Assise à Miami face à Karl, c’est ce que la critique américaine, à l’invitation de la galerie Gmurzynska, souhaite bien démontrer une nouvelle fois : “Is art threatened when fashion is brought into the dialog?” questionne-t-elle dès les premières minutes. Le couturier, tout à fait fidèle au point de vue de Gabrielle Chanel, se plaît à réfuter toute ambition artistique dans ses propres projets. Tous deux s’accordent néanmoins sur une chose : en 2002, à l’aube d’un nouveau millénaire, c’est aussi une nouvelle ère qui se dessine pour la mode comme pour l’art contemporain. Les années 1990 étaient une période nouvelle, défendent-ils, un moment « où le monde de l’art et la mode ont ouvertement admis qu’il y avait un dialogue fascinant à avoir. Ce qui n’est pas la même chose que de dire que les deux sont la même chose »3, précise Sischy. « C’était davantage comme deux trajectoires parallèles : s’offrant, s’empruntant et s’observant mutuellement. »4 La décennie qui s’annonce reconfigure alors les choses – et c’est peut-être précisément ce parallèle, ou cet équilibre, qui s’apprête à se redéfinir.
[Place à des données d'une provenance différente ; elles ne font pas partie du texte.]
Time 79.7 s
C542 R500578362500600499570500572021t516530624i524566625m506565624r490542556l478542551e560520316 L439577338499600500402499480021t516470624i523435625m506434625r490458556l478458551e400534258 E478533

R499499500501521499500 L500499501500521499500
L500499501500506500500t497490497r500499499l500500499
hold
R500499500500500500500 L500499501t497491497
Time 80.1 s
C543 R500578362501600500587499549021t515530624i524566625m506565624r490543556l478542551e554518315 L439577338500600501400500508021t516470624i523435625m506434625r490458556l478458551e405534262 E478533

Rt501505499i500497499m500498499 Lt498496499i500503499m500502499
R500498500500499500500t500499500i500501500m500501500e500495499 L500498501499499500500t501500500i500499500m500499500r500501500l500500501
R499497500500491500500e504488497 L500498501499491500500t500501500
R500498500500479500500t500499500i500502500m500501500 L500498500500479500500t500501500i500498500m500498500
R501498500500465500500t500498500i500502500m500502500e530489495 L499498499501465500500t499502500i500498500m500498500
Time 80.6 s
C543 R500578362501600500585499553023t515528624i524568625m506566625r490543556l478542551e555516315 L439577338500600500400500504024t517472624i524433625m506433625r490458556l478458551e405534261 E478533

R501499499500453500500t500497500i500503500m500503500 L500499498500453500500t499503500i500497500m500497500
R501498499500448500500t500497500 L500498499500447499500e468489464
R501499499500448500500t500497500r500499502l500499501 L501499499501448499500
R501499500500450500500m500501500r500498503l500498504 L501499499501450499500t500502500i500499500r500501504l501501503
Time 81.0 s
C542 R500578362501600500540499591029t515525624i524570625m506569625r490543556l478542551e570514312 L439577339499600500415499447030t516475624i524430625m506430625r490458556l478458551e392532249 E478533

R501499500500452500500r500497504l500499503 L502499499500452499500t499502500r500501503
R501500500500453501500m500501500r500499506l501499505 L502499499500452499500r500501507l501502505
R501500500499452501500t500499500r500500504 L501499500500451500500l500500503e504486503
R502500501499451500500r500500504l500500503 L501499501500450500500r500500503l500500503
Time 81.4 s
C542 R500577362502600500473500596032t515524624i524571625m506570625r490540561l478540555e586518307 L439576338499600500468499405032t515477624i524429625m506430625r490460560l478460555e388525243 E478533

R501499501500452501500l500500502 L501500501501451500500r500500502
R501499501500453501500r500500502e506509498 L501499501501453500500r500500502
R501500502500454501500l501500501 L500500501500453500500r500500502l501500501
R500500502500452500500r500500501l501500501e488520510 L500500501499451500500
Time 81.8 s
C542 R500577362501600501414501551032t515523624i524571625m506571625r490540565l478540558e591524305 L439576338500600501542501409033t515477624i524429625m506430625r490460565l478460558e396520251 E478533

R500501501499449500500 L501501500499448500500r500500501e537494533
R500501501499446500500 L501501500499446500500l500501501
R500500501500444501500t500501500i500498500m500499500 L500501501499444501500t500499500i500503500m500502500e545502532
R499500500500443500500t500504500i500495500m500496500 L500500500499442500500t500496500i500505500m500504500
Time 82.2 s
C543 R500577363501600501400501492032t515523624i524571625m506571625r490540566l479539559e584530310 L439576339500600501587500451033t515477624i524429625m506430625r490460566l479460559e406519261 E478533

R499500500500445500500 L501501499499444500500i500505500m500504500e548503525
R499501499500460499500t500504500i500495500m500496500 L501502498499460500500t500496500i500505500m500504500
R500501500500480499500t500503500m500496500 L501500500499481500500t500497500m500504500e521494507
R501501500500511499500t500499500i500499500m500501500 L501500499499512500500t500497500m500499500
Vues du stand de la galerie durant la Fiac 2018, scénographie de Alexandre de Betak. © Galerie Gmurzynska

Si le siècle s’est ouvert sur les utopies des avant-gardes, des constructivistes aux futuristes, souhaitant approcher la mode avec les mêmes outils et concepts que la peinture ou la sculpture, si l’abolition des hiérarchies semble avoir été l’apanage d’une postmodernité de rigueur à la fin du même siècle, le suivant proposerait un retournement ou du moins un rapport de force sensiblement révisé entre art mineur et art majeur. Sous la coupole du Grand Palais, en octobre 2018, la mode démontrait aux peintres et plasticiens quel est l’art qu’elle maîtrise par-dessus tout : celui de s’adresser, et de séduire, non à de simples observateurs, mais d’exigeants consommateurs qu’une offre exponentielle n’en finit plus d’étourdir. C’est peut-être là aussi que se croisent une nouvelle fois – et de manière plus singulière encore aujourd’hui – les deux parallèles qu’évoquait Sischy il y a maintenant plus de quinze ans. Après avoir bien observé une industrie qui séduit des acheteurs mondialisés et selon une saisonnalité bien rythmée qui dicte immanquablement les variations du goût, le monde de l’art ne se prive plus d’importer ses meilleurs metteurs en scène.

“If it’s anything like his set creations for his Chanel catwalk shows, it’s sure to be spectacular,” 5 notait Harper’s Bazaar quand, en 2011, Lagerfeld signait le décor de la première participation de Gmurzynska à la Fiac parisienne. Si Betak et Lagerfeld ne clament pas leur assimilation aux beaux-arts, ils s’imposent en revanche comme de très persuasifs ensembliers pour mettre en récit l’attrait du moment, un zeitgeist tout spectaculairement commercial. L’impulsion d’achat qui gouverne habituellement chaussures, manteaux ou it-bags de saison se déplace tout simplement sur de plus coûteux et uniques artefacts – frontière ultime d’une consommation contemporaine du luxe à laquelle Alexander Rodchenko et ses pairs, artistes communistes et révoltés, seraient sans doute bien perplexes d’être associés. 

1 “Inside the Fiac Booth That’s ‘On Fire’: Galerie Gmurzynska Returns to the Paris Fair With Incendiary Style”, Artnet News, 19/10/2018 (en ligne, consulté le 22/12/2018).
2 “Karl Lagerfeld and Galerie Gmurzynska at Art Basel Miami Beach 2002”, vidéo de 37 min en ligne : https://vimeo.com/253969217 (consultée le 22/12/2018).
3 “When the art world and the fashion world openly admitted that there was a fascinating dialog. Which is not the same thing as saying they are the same.”
4 “They were like two parallels: giving, taking and looking.”
5 “Lagerfeld steps into the world of fine art”, Harper’s Bazaar UK, 13/10/2011 (en ligne, consulté le 22/12/2018).